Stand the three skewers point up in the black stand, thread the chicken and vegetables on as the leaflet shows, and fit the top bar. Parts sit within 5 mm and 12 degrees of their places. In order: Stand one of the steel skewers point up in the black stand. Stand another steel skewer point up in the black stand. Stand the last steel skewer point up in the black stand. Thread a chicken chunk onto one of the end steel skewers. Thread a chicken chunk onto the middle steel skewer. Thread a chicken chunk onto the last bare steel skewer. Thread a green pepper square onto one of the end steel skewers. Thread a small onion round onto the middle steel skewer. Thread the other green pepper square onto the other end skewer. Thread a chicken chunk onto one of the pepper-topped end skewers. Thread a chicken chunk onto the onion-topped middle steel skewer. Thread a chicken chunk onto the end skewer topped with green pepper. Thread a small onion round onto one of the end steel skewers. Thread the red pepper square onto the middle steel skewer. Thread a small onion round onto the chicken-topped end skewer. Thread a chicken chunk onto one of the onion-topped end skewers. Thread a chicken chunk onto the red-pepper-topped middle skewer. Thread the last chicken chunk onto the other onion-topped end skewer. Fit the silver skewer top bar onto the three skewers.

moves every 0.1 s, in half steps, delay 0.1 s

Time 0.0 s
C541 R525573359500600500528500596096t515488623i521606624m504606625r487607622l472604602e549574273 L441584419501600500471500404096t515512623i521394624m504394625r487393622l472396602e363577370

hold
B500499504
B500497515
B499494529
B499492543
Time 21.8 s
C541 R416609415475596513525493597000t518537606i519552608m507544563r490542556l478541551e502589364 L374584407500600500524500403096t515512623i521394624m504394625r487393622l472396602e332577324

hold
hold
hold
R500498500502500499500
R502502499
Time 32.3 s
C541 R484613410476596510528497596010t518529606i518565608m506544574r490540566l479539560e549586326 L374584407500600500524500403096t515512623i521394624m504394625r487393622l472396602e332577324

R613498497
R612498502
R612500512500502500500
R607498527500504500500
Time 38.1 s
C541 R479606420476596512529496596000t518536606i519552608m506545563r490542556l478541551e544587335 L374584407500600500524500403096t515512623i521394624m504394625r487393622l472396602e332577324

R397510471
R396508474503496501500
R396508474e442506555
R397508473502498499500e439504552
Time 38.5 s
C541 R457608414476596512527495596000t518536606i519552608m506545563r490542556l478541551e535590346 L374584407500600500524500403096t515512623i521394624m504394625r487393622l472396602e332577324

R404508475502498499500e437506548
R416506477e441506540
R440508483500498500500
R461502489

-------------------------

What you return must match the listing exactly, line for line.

Stand the three skewers point up in the black stand, thread the chicken and vegetables on as the leaflet shows, and fit the top bar. Parts sit within 5 mm and 12 degrees of their places. In order: Stand one of the steel skewers point up in the black stand. Stand another steel skewer point up in the black stand. Stand the last steel skewer point up in the black stand. Thread a chicken chunk onto one of the end steel skewers. Thread a chicken chunk onto the middle steel skewer. Thread a chicken chunk onto the last bare steel skewer. Thread a green pepper square onto one of the end steel skewers. Thread a small onion round onto the middle steel skewer. Thread the other green pepper square onto the other end skewer. Thread a chicken chunk onto one of the pepper-topped end skewers. Thread a chicken chunk onto the onion-topped middle steel skewer. Thread a chicken chunk onto the end skewer topped with green pepper. Thread a small onion round onto one of the end steel skewers. Thread the red pepper square onto the middle steel skewer. Thread a small onion round onto the chicken-topped end skewer. Thread a chicken chunk onto one of the onion-topped end skewers. Thread a chicken chunk onto the red-pepper-topped middle skewer. Thread the last chicken chunk onto the other onion-topped end skewer. Fit the silver skewer top bar onto the three skewers.

moves every 0.1 s, in half steps, delay 0.1 s

Time 0.0 s
C541 R525573359500600500528500596096t515488623i521606624m504606625r487607622l472604602e549574273 L441584419501600500471500404096t515512623i521394624m504394625r487393622l472396602e363577370

hold
B500499504
B500497515
B499494529
B499492543
Time 21.8 s
C541 R416609415475596513525493597000t518537606i519552608m507544563r490542556l478541551e502589364 L374584407500600500524500403096t515512623i521394624m504394625r487393622l472396602e332577324

hold
hold
hold
R500498500502500499500
R502502499
Time 32.3 s
C541 R484613410476596510528497596010t518529606i518565608m506544574r490540566l479539560e549586326 L374584407500600500524500403096t515512623i521394624m504394625r487393622l472396602e332577324

R613498497
R612498502
R612500512500502500500
R607498527500504500500
Time 38.1 s
C541 R479606420476596512529496596000t518536606i519552608m506545563r490542556l478541551e544587335 L374584407500600500524500403096t515512623i521394624m504394625r487393622l472396602e332577324

R397510471
R396508474503496501500
R396508474e442506555
R397508473502498499500e439504552
Time 38.5 s
C541 R457608414476596512527495596000t518536606i519552608m506545563r490542556l478541551e535590346 L374584407500600500524500403096t515512623i521394624m504394625r487393622l472396602e332577324

R404508475502498499500e437506548
R416506477e441506540
R440508483500498500500
R461502489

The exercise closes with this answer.